Şasi numarasını bulmak için demek ki tornavida ve çekice gerek yokmuş, onlar da öğrenmiş oldular. Bu örnek davranışı ile takdir kazanan görevli arkadaşımıza, bu şasi numarasının yerini nerden bildiğini sorduğumuzda, buna benzer bir sorun yaşandığını, merkezden yardım istendiğinde bu konuyla ilgili bilgi maili geldiğini ve kendisinin de bu bilgiyi okuduğunu ifade etti.
Vatandaşa eziyete izin vermeyen, oldukça nazik, kibar ve her konuda üst seviyede bilgisi olduğu görülen, bu görevli genç arkadaşımız, Karadeniz’in şirin ili olan Ordu ili nüfusuna kayıtlı Aykut DEPE adlı muayene amir yardımcısıdır.

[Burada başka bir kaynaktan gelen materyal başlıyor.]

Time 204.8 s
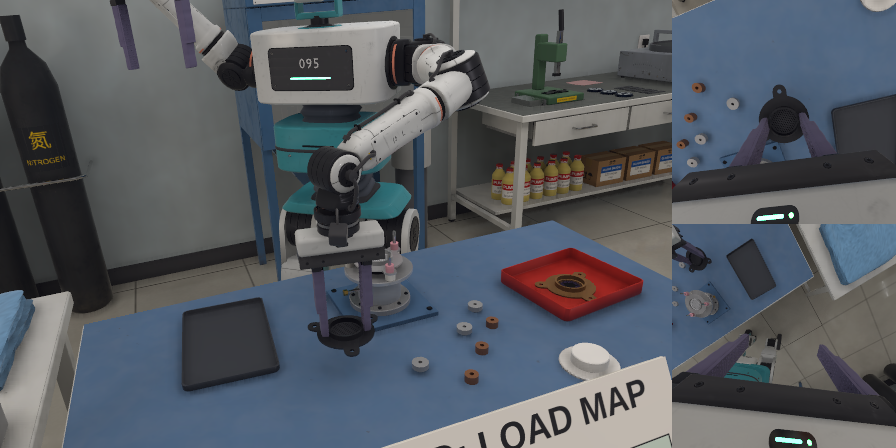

Kendisini yürekten kutluyoruz.
Umarım TÜVTÜRK yetkilileri, vatandaşa böyle samimi yaklaşan, işini layıkıyla yapan görevli arkadaşımızı en üst düzey görevlere getirir.
Bize, haksız olmalarına rağmen stres ve sıkıntı yaşatan diğer görevlileri de Allah’a havale ederek vicdanlarıyla baş başa bırakıyor ve aynı olayların da kendi başlarına tez zamanda gelmesini Cenab-ı Hak’tan niyaz ediyoruz. Kendi şehrimizde, kendi insanlarımızın önünde yaşadığımız zulme, Karadenizli bir insanın “DUR” demesi ise sözün bittiği andı.